Before Halsey was a Grammy-nominated artist, she was a homeless teen who considered delving into sex work as a means of survival.
The 24-year-old singer, born Ashley Nicolette Frangipane, opened up about the hard times in her past while speaking at the Ending Youth Homelessness: A Benefit for My Friend’s Place gala on Saturday in Los Angeles, California. Youth homelessness is a “deadly epidemic,” she said, before describing how living on the streets was a matter of “life or death” for her.
“When I was living in New York, I was a teenager. My friends were picking out decorations for their dorms, and I was debating on whether or not I should let a stranger inside of me so I could pay for my next meal,” she said.
“It wasn’t because I did something bad. It wasn’t because something was wrong with me, and it wasn’t because my parents didn't love me, because they did very much," she continued. "But a series of unfortunate circumstances led me to be in that position, and it can happen to absolutely anyone.”
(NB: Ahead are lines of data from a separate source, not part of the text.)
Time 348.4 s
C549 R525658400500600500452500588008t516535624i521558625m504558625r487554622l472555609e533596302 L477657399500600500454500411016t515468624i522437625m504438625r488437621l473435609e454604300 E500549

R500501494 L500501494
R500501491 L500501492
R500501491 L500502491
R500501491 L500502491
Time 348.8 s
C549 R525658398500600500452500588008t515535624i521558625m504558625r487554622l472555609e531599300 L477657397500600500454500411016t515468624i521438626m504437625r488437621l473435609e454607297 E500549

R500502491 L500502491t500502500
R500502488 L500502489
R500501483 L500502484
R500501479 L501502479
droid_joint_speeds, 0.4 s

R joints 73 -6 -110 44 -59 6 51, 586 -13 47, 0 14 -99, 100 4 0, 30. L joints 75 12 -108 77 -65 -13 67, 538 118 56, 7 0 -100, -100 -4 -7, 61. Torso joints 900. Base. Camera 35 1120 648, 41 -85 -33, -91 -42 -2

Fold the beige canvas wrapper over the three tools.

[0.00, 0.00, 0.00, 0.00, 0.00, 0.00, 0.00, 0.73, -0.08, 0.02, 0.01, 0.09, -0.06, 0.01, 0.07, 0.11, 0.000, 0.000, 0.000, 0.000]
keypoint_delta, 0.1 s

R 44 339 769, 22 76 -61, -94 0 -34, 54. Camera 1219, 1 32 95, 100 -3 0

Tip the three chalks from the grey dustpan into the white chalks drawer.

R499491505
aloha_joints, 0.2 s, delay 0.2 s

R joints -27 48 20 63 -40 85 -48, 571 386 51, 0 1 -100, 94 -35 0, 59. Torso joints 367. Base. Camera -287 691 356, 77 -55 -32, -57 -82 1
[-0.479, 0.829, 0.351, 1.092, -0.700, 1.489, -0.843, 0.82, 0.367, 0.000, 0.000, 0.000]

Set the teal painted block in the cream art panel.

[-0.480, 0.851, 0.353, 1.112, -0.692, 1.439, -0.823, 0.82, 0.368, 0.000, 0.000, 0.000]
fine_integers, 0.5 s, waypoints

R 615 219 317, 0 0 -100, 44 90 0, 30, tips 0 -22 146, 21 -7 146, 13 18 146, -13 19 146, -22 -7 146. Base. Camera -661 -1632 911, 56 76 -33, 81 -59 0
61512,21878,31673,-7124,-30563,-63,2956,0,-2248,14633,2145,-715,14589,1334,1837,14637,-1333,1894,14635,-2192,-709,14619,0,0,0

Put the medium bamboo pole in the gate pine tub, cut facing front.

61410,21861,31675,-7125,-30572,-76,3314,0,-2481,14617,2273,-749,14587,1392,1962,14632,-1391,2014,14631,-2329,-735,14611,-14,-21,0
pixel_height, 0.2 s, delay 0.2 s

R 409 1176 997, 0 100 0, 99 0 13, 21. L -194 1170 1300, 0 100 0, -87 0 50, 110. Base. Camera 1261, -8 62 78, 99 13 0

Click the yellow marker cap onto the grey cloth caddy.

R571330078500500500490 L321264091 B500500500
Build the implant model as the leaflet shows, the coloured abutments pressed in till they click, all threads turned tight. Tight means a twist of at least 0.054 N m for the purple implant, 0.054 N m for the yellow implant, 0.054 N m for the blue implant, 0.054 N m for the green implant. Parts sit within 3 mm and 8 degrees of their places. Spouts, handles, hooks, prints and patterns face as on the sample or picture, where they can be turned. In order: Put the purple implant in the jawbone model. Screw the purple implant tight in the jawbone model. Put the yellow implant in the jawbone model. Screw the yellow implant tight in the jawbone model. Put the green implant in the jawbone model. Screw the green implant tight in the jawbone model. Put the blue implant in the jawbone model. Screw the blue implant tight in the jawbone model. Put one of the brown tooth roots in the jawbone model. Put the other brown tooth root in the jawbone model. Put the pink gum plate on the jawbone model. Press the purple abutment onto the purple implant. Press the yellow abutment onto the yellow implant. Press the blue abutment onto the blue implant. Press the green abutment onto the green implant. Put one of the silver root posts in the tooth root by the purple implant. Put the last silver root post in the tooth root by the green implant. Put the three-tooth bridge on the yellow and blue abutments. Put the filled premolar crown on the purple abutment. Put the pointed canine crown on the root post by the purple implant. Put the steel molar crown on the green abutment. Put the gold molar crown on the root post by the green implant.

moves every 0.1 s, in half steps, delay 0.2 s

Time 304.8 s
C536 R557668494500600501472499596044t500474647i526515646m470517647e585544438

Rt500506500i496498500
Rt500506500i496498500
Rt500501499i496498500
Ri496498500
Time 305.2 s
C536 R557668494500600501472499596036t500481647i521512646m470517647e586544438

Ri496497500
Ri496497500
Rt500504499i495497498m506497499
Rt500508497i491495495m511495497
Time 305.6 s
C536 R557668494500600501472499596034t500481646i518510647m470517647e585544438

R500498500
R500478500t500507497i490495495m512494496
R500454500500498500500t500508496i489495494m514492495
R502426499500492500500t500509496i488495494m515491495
Halsey previously opened up about her rocky path to stardom in an interview with Rolling Stone in 2016. She was accepted into the Rhode Island School of Design but couldn't afford to go, and had no interest in local options. She got kicked out of her parent’s house after dropping out of community college and was left homeless with no phone service, health insurance, or money, she recalled.
“I remember one time I had $9 in my bank account, and bought a four-pack of Red Bull and used it to stay up overnight over the course of two or three days, because it was less dangerous to not sleep than it was to sleep somewhere random and maybe get raped or kidnapped,” she said.
She spent her time either couch-hopping among her friend group of “degenerate stoners” or occasionally staying with her grandmother, she said.
But as she shared at the gala on Saturday night, everything changed for her when she met music executive Jeremy Vuernick of Capitol Music Group, who would later give her a record deal.
“When I met him, I had crazy hair, I had one demo in my pocket and I was carrying a gray duffel bag,” she said. “Sat down in his office, sat down in his cubicle, and he asked me, ‘What’s in the bag?’ And I looked him dead in the eyes and I said, ‘This is my house.’”
She went on to say that everyone deserves help and support, regardless of whether or not they’re destined to be a star.
“While it’s very exciting that I am a record-selling, show-playing pop star, when I tell people that story, they go, ‘Oh my gosh, you went from being homeless to being a pop star, that’s amazing. We should help these people because we don’t know what they could become,’” she said. “Wrong. We shouldn’t help because we think because there’s a chance that they could turn into a celebrity. We shouldn’t help because they could really make something of themselves — because they are something right now.”
“I know better than anyone how important having a creative outlet is when you’re in a time of need, but this is so much bigger than arts and crafts,” she continued. “This is life or death, and I hope that you take it very, very seriously. I really do.”